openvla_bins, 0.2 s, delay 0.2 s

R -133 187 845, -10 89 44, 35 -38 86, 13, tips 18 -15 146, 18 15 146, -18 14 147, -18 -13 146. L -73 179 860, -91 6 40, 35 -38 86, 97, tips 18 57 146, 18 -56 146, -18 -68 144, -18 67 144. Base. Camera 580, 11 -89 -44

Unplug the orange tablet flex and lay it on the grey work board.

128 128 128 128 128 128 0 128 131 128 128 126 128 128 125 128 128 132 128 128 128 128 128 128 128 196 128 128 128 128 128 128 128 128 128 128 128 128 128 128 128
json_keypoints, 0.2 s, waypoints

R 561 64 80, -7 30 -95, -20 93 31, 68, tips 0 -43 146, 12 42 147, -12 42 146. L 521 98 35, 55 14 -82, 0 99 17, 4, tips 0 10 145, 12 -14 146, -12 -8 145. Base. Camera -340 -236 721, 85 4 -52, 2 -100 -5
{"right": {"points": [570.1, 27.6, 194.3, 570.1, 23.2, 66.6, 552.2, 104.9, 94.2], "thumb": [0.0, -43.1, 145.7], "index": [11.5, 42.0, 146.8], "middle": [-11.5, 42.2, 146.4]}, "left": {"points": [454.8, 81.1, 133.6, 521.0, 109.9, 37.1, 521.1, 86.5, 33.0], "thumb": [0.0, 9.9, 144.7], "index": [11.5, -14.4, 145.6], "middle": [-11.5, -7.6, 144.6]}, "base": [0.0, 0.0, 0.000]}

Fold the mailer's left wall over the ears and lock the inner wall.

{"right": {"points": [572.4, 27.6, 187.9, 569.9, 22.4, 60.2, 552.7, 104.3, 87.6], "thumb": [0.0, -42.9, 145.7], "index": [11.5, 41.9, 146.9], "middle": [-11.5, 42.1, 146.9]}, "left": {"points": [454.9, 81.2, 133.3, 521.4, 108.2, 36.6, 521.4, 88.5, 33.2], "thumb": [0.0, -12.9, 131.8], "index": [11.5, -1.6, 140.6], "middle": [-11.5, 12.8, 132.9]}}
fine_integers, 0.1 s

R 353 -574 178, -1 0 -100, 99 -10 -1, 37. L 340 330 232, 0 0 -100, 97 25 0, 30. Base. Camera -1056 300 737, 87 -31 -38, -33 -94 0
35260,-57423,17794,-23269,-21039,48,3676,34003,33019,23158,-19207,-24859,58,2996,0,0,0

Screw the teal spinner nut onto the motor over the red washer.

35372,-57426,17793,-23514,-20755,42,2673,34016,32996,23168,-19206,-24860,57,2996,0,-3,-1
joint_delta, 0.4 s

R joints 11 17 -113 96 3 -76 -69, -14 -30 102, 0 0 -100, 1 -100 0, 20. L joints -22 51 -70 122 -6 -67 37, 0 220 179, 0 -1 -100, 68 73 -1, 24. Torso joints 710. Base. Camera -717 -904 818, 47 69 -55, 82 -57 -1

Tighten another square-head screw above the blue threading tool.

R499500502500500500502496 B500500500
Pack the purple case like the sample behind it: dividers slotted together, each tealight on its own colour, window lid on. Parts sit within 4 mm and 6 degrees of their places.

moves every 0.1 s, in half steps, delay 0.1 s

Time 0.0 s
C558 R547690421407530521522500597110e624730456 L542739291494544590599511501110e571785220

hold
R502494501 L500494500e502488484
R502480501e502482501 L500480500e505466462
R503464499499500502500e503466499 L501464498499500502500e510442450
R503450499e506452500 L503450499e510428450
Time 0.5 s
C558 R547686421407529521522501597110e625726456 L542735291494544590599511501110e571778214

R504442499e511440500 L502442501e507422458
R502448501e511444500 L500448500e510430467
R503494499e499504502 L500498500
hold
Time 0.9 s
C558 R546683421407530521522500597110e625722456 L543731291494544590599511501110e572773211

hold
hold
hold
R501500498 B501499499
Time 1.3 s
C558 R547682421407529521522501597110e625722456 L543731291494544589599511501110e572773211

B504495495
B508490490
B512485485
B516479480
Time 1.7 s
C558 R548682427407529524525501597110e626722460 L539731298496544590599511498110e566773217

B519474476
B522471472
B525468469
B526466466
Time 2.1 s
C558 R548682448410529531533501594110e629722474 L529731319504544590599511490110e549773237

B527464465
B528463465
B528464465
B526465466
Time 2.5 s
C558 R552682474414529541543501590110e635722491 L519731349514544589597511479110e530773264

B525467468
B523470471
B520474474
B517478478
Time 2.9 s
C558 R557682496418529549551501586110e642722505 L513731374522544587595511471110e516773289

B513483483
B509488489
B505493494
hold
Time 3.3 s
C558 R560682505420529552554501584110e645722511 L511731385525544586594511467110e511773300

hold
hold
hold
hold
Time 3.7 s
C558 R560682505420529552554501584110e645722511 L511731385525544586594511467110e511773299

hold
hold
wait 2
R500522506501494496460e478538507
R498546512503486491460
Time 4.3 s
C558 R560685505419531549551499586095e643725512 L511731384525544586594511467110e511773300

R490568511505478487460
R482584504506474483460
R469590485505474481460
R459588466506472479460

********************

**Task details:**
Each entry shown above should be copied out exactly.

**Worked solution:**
openvla_bins, 0.2 s, delay 0.2 s

R -133 187 845, -10 89 44, 35 -38 86, 13, tips 18 -15 146, 18 15 146, -18 14 147, -18 -13 146. L -73 179 860, -91 6 40, 35 -38 86, 97, tips 18 57 146, 18 -56 146, -18 -68 144, -18 67 144. Base. Camera 580, 11 -89 -44

Unplug the orange tablet flex and lay it on the grey work board.

128 128 128 128 128 128 0 128 131 128 128 126 128 128 125 128 128 132 128 128 128 128 128 128 128 196 128 128 128 128 128 128 128 128 128 128 128 128 128 128 128
json_keypoints, 0.2 s, waypoints

R 561 64 80, -7 30 -95, -20 93 31, 68, tips 0 -43 146, 12 42 147, -12 42 146. L 521 98 35, 55 14 -82, 0 99 17, 4, tips 0 10 145, 12 -14 146, -12 -8 145. Base. Camera -340 -236 721, 85 4 -52, 2 -100 -5
{"right": {"points": [570.1, 27.6, 194.3, 570.1, 23.2, 66.6, 552.2, 104.9, 94.2], "thumb": [0.0, -43.1, 145.7], "index": [11.5, 42.0, 146.8], "middle": [-11.5, 42.2, 146.4]}, "left": {"points": [454.8, 81.1, 133.6, 521.0, 109.9, 37.1, 521.1, 86.5, 33.0], "thumb": [0.0, 9.9, 144.7], "index": [11.5, -14.4, 145.6], "middle": [-11.5, -7.6, 144.6]}, "base": [0.0, 0.0, 0.000]}

Fold the mailer's left wall over the ears and lock the inner wall.

{"right": {"points": [572.4, 27.6, 187.9, 569.9, 22.4, 60.2, 552.7, 104.3, 87.6], "thumb": [0.0, -42.9, 145.7], "index": [11.5, 41.9, 146.9], "middle": [-11.5, 42.1, 146.9]}, "left": {"points": [454.9, 81.2, 133.3, 521.4, 108.2, 36.6, 521.4, 88.5, 33.2], "thumb": [0.0, -12.9, 131.8], "index": [11.5, -1.6, 140.6], "middle": [-11.5, 12.8, 132.9]}}
fine_integers, 0.1 s

R 353 -574 178, -1 0 -100, 99 -10 -1, 37. L 340 330 232, 0 0 -100, 97 25 0, 30. Base. Camera -1056 300 737, 87 -31 -38, -33 -94 0
35260,-57423,17794,-23269,-21039,48,3676,34003,33019,23158,-19207,-24859,58,2996,0,0,0

Screw the teal spinner nut onto the motor over the red washer.

35372,-57426,17793,-23514,-20755,42,2673,34016,32996,23168,-19206,-24860,57,2996,0,-3,-1
joint_delta, 0.4 s

R joints 11 17 -113 96 3 -76 -69, -14 -30 102, 0 0 -100, 1 -100 0, 20. L joints -22 51 -70 122 -6 -67 37, 0 220 179, 0 -1 -100, 68 73 -1, 24. Torso joints 710. Base. Camera -717 -904 818, 47 69 -55, 82 -57 -1

Tighten another square-head screw above the blue threading tool.

R499500502500500500502496 B500500500
Pack the purple case like the sample behind it: dividers slotted together, each tealight on its own colour, window lid on. Parts sit within 4 mm and 6 degrees of their places.

moves every 0.1 s, in half steps, delay 0.1 s

Time 0.0 s
C558 R547690421407530521522500597110e624730456 L542739291494544590599511501110e571785220

hold
R502494501 L500494500e502488484
R502480501e502482501 L500480500e505466462
R503464499499500502500e503466499 L501464498499500502500e510442450
R503450499e506452500 L503450499e510428450
Time 0.5 s
C558 R547686421407529521522501597110e625726456 L542735291494544590599511501110e571778214

R504442499e511440500 L502442501e507422458
R502448501e511444500 L500448500e510430467
R503494499e499504502 L500498500
hold
Time 0.9 s
C558 R546683421407530521522500597110e625722456 L543731291494544590599511501110e572773211

hold
hold
hold
R501500498 B501499499
Time 1.3 s
C558 R547682421407529521522501597110e625722456 L543731291494544589599511501110e572773211

B504495495
B508490490
B512485485
B516479480
Time 1.7 s
C558 R548682427407529524525501597110e626722460 L539731298496544590599511498110e566773217

B519474476
B522471472
B525468469
B526466466
Time 2.1 s
C558 R548682448410529531533501594110e629722474 L529731319504544590599511490110e549773237

B527464465
B528463465
B528464465
B526465466
Time 2.5 s
C558 R552682474414529541543501590110e635722491 L519731349514544589597511479110e530773264

B525467468
B523470471
B520474474
B517478478
Time 2.9 s
C558 R557682496418529549551501586110e642722505 L513731374522544587595511471110e516773289

B513483483
B509488489
B505493494
hold
Time 3.3 s
C558 R560682505420529552554501584110e645722511 L511731385525544586594511467110e511773300

hold
hold
hold
hold
Time 3.7 s
C558 R560682505420529552554501584110e645722511 L511731385525544586594511467110e511773299

hold
hold
wait 2
R500522506501494496460e478538507
R498546512503486491460
Time 4.3 s
C558 R560685505419531549551499586095e643725512 L511731384525544586594511467110e511773300

R490568511505478487460
R482584504506474483460
R469590485505474481460
R459588466506472479460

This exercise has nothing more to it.